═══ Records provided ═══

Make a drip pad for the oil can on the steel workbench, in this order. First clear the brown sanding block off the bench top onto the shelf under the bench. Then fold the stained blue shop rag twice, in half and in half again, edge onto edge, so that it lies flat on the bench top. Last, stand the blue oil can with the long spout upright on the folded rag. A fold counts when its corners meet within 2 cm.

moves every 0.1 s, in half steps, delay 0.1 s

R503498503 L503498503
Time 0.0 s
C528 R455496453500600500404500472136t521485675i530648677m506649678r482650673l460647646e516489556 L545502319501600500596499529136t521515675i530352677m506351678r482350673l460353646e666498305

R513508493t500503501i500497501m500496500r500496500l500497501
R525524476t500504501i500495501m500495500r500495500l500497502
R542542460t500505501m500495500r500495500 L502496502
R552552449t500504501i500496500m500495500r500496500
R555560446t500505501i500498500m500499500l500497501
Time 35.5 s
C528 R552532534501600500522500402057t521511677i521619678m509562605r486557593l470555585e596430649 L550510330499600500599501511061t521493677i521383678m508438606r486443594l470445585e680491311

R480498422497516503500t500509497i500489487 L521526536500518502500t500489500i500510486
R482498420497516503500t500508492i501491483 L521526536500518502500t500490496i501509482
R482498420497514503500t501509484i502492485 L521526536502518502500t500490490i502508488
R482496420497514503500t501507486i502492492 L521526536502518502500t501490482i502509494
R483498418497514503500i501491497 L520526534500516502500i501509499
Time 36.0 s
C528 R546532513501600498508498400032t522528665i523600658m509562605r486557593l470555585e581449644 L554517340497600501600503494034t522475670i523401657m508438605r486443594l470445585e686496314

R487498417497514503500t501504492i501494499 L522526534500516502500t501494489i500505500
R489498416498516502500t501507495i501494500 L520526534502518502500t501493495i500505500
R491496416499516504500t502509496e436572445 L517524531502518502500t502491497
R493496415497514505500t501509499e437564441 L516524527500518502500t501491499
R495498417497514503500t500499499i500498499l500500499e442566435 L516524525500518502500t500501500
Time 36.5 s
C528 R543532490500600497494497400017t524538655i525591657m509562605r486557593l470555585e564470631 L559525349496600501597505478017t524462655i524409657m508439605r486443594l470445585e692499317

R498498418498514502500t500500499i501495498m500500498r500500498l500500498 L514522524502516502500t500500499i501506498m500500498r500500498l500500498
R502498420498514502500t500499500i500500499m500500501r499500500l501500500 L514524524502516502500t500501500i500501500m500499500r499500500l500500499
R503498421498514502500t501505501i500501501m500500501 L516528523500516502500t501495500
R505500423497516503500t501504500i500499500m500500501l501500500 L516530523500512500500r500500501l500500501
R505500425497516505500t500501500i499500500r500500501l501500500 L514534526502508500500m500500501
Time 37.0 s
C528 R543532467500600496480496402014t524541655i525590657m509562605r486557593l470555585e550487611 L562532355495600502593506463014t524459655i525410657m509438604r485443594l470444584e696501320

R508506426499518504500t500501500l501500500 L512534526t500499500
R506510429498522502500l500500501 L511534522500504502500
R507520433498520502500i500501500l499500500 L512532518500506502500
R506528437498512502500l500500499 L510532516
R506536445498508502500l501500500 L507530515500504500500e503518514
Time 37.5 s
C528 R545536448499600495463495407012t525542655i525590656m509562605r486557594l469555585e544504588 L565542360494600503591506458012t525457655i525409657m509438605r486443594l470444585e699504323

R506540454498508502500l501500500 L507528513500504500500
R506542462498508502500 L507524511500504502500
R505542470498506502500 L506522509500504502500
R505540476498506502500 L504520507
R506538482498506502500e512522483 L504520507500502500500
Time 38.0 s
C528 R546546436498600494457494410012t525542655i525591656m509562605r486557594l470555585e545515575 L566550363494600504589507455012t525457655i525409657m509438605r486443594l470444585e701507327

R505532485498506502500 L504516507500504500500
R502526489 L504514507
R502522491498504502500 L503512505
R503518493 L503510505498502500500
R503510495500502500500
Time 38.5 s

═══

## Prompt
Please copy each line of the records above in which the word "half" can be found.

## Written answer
Make a drip pad for the oil can on the steel workbench, in this order. First clear the brown sanding block off the bench top onto the shelf under the bench. Then fold the stained blue shop rag twice, in half and in half again, edge onto edge, so that it lies flat on the bench top. Last, stand the blue oil can with the long spout upright on the folded rag. A fold counts when its corners meet within 2 cm.
moves every 0.1 s, in half steps, delay 0.1 s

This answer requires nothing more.